A Getnet, empresa de maquininhas do Santander, estreou no Ibovespa na segunda-feira passada (18) e desde então suas ações tiveram dias de muita volatilidade. Em um dia seus papéis subiram dois dígitos, e no outro caíram na mesma proporção.

A alta da estreia foi reflexo de uma correção do valor em que as ações entraram no mercado, somada ao fato do investidor ver com bons olhos a listagem de mais uma empresa de tecnologia na B3. As units (GETT11) começaram a ser negociadas a R$ 6, atingiram R$ 11,30 e agora estão no patamar de R$ 5,65.

“Nos primeiros dias, o mercado entendeu que, ao se desvencilhar do banco Santander, a Getnet ficou bem mais livre para seguir um projeto de empresa de tecnologia”, afirma Vírgilio Lage, especialista da Valor Investimentos. “Hoje a companhia é focada nas maquininhas, mas a cisão abre a possibilidade para virar um banco digital, por exemplo. Basicamente, é como se a empresa tivesse saindo do concorrente”.

O investidor ficou mais mal humorado com o aumento do risco fiscal brasileiro e a alta dos juros tanto no Brasil como no exterior, o que prejudicou as ações da Getnet.

“Provavelmente é só um movimento de pura aversão ao risco. Acho muito difícil em alguns dias os bons fundamentos da Getnet terem mudado”, afirma João Augusto Salles, economista da Senso Corretora. Para o especialista, todo o mercado deve passar por um movimento de correção para cima na próxima semana.

As empresas de tecnologia precisam de empréstimos para manter o crescimento acelerado e, com os juros mais altos, o empréstimo fica mais caro, tirando um pouco da confiança do mercado sobre a capacidade das empresas do ramo continuarem crescendo se vão ter que pagar mais por crédito.

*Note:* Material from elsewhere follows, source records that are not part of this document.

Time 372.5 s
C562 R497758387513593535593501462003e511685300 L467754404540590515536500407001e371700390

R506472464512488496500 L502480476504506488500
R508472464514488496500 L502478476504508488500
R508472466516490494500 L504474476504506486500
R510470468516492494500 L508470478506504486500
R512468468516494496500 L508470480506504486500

Na sexta-feira (22), a empresa listou as ações na bolsa norte-americana de Nasdaq, composta por grandes empresas de tecnologia, como o Facebook, Apple e Google. “O mercado americano tem a maior liquidez do mundo e entende-se que uma abertura de capital nos Estados Unidos é algo bem positivo para a empresa”, afirma Lage.

Qual o contexto?

A entrada da Getnet aconteceu depois da cisão com o Santander, o que é um pouco diferente de um IPO. “Na cisão, a empresa inicia a negociação valendo o equivalente ao seu valor contábil. Na prática, significa que ela entrou no mercado com um valor mais baixo do que o potencial da empresa, então o mercado faz uma correção. Temos que olhar para frente, quanto a Getnet está valendo diante do business que tem”, afirma Salles.

Essa correção também serve para que a Getnet chegue ao patamar próximo aos dos concorrentes que já operam na bolsa, como a Cielo e a Stone. “Era esperado que o valor do papel ia aumentar bastante. Nada mais é do que tirar uma distorção e se aproximar dos múltiplos dos concorrências e das empresas do setor financeiro”, afirma Salles.

Quais as ações existentes da Getnet? Os investidores podem optar por ações ordinárias (GETT3), preferenciais (GETT4) ou units (GETT11).

A GETT11 é o papel com maior volatilidade desde a estreia. Isso porque este tipo de ação é um combinado entre ordinárias, que dão direito a voto, ou seja, de tomada de decisão na empresa, e preferenciais, que dão direito a dividendos, sem voto. “Os investidores costumam preferir comprar pacote do que comprar só a ação de direito a voto ou só o direito a dividendos”, afirma Lage.

Vale a pena comprar as ações da Getnet?

Para Lage, é preciso ter cautela neste momento. “Para o investidor de curto prazo, eu aconselho a ficar de fora, porque o movimento interessante já passou. A pessoa entraria com delay, com risco de tomar prejuízo. Já para o investidor de longo prazo, que acredita nos fundamentos da empresa, vale a pena entrar sim”, afirma Lage.

Salles afirma que vale a pena comprar as units, já que o papel deve chegar a pelo menos o dobro do valor inicial. “De uma forma preliminar, é papel para valer R$ 12. A Getnet tem o Santander por trás e a empresa se beneficia do potencial de crescimento do banco e ganha mais credibilidade para marca”, afirma Salles.